O calor era desumano.
Mesmo ela, que tinha uma qualidade algo élfica de não suar de escorrer pelo corpo que casava com sua figura esguia, loura e branca, estava secando o suor da testa, e quando tirou sua mochila, revelou nas costas, uma mancha escura na camiseta branca que vestia sob a jardineira amarela.
Não era, porém, nada comparável ao suadouro dele.
Ele suava sempre.
Acima do peso, abaixo do peso, dentro do peso... Não importava.
Na adolescência era um varapau de 78 quilos e vertia suor em profusão ante qualquer atividade física, agora, com mais de trinta e cinco, e ainda precisando baixar uns oito quilos, ele tinha a camiseta tão molhada que poder-se-ia torcê-la.
Não era nem aquele suor localizado, no meio do peito, sob as axilas e nas costas... Não.
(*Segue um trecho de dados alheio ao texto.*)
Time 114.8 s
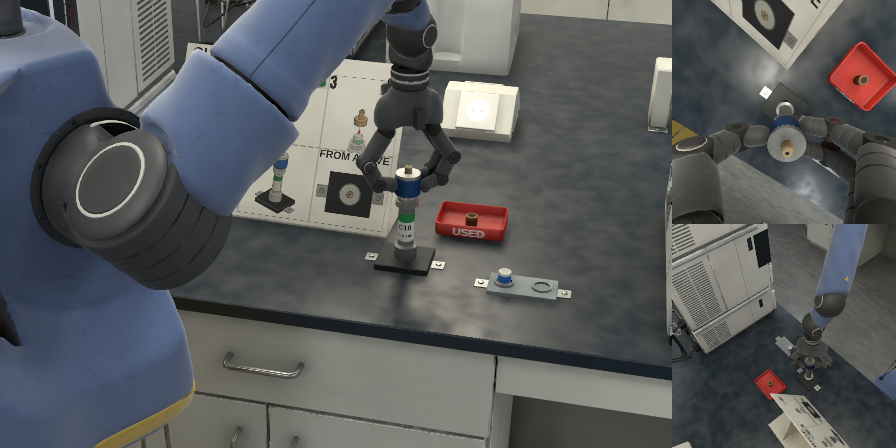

Era por inteiro.
A camiseta com o pôster de A Fantástica Fábrica de Chocolate, a versão de 1971, parecia ter sido toda embebida em suor.
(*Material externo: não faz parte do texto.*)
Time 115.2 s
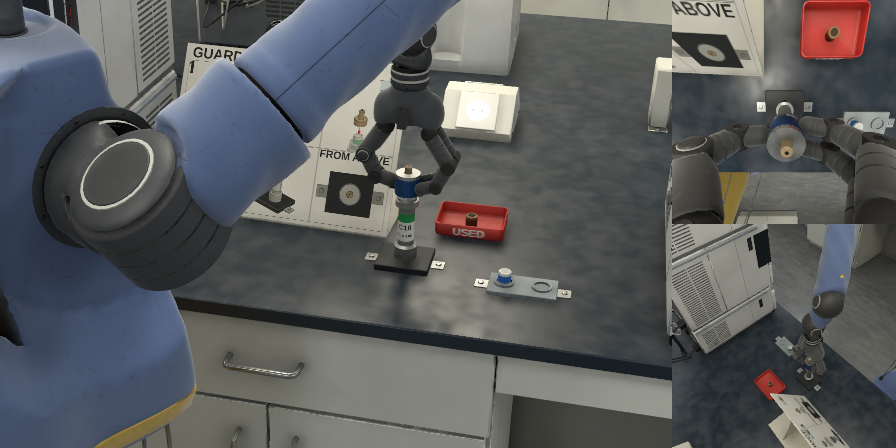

Entraram juntos na sorveteria, uma sorveteria mais velha que os dois, quiçá que os dois juntos, na avenida Venâncio Aires, pra lá da João Pessoa.
O ambiente branco, com as paredes forradas de azulejos dava cara de banheiro ou laboratório à loja, mas as mesas de plástico colorido e a grande tabela de preços e sabores na parede atrás do balcão eram testemunho a real natureza do lugar.
O sorvete, justiça seja feita, não era tão bom assim.
Longe de ser ruim, haja vista que é uma proeza fazer sorvete ruim, era, no máximo, OK, mas a sorveteria em si era convite de sobra, com os atendentes de chapéu e avental branco, e o cardápio que trazia opções como sundaes, milk-shakes e bananas-split que eram montados na hora e entregues em taças de vidro pesado com colheres de aço-inox...
Além do mais, Porto Alegre parecia ter-se lembrado subitamente que era verão, e todo o calor que ainda não havia dado as caras na cidade resolveu fazer-se presente naquele final de semana.
E gelar-se de dentro pra fora parecia uma alternativa para suportar a caminhada de volta pra casa.
Ele pediu um milk-shake de creme de setecentos mililitros.
Quase um litro de leite e sorvete gelado lhe pareceram a medida ideal para tentar vencer as próximas quadras.
Ela pediu uma banana split com todos os sinos e apitos possíveis, de granulado multicolorido a marshmallow, passando por bijous, chantili, cerejas e três estrambóticas bolas de sorvete de uva, passas ao rum e zabaione.
Ela fez o pedido e ele a ficou olhando, sério, com uma sobrancelha erguida:
-Sério, isso? Uva, zabaione e passas ao rum? - Perguntou.
-É muito bom - Ela se defendeu.
-Quando tu estiver trancada no banheiro sofrendo com cólicas, garanto que não vai parecer tão bom assim. - Ele recriminou.
-Porque é que isso ia me deixar trancada no banheiro? - Ela protestou, divertida.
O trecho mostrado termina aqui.